An initial clinical phase I trial of inosine dialdehyde has been carried out in 40 patients at dose levels of 30-4000 mg/m2 for 5 days given intravenously (iv) monthly. At 1.5 g/m2, noncumulative dose-related toxicity occurred in all patients which consisted of nausea and vomiting, local pain, alterations in coagulation mechanism, elevated partial thromboplastin time, and positive Coombs' test. No dose-limiting leukopenia, thrombocytopenia, anemia, or bleeding occurred; however, depression of the leukocyte and platelet counts, and decreased hemoglobin value were observed. The dose-limiting toxic effect was renal tubular damage with reversible acute renal failure in one of four patients who received 3000 mg/m2 iv for 5 days. Refractory hypercalcemia was controlled in three of three patients without tumor effect. Responses occurred in patients with seminoma, oat cell carcinoma, and melanoma. A starting dose of 2 g/m2 for 3 days monthly is recommended for phase II trials and a trial in lung carcinoma is now being conducted.
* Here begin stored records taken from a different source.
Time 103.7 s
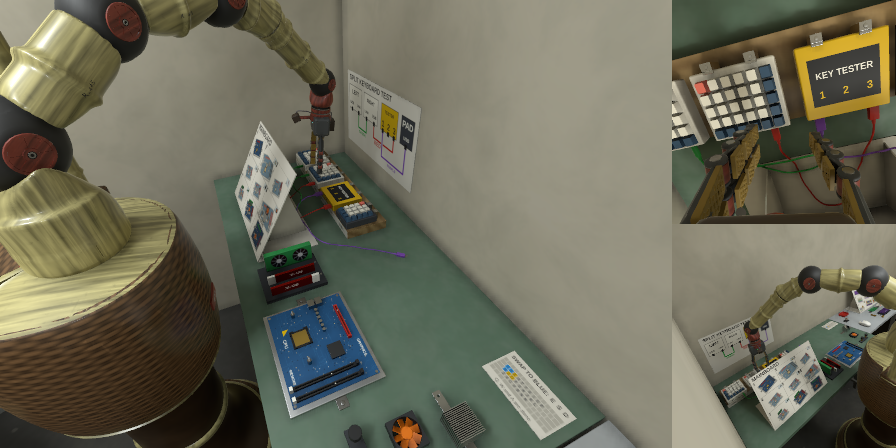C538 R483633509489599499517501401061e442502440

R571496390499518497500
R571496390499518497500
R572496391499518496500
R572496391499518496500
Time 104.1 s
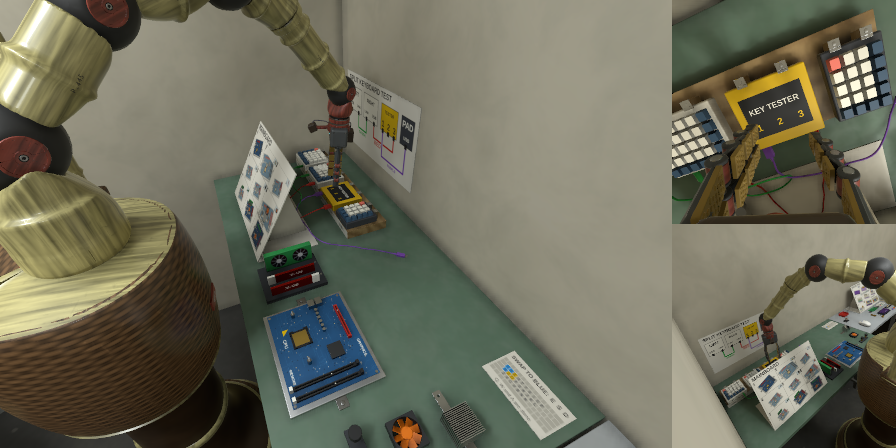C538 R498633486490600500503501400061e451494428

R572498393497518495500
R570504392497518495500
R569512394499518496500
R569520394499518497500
已对40名患者进行了肌苷二醛的首次I期临床试验,剂量水平为30-4000mg/m²,每月静脉注射(iv)5天。在1.5g/m²时,所有患者均出现非累积性剂量相关毒性,包括恶心、呕吐、局部疼痛、凝血机制改变、部分凝血活酶时间延长和库姆斯试验阳性。未出现剂量限制性白细胞减少、血小板减少、贫血或出血;然而,观察到白细胞和血小板计数降低以及血红蛋白值下降。剂量限制性毒性作用是肾小管损伤,在接受3000mg/m²静脉注射5天的4名患者中有1名出现可逆性急性肾衰竭。3名患有难治性高钙血症的患者在无肿瘤效应的情况下病情得到控制。精原细胞瘤、燕麦细胞癌和黑色素瘤患者出现了反应。推荐II期试验的起始剂量为每月2g/m²,持续3天,目前正在进行一项肺癌试验。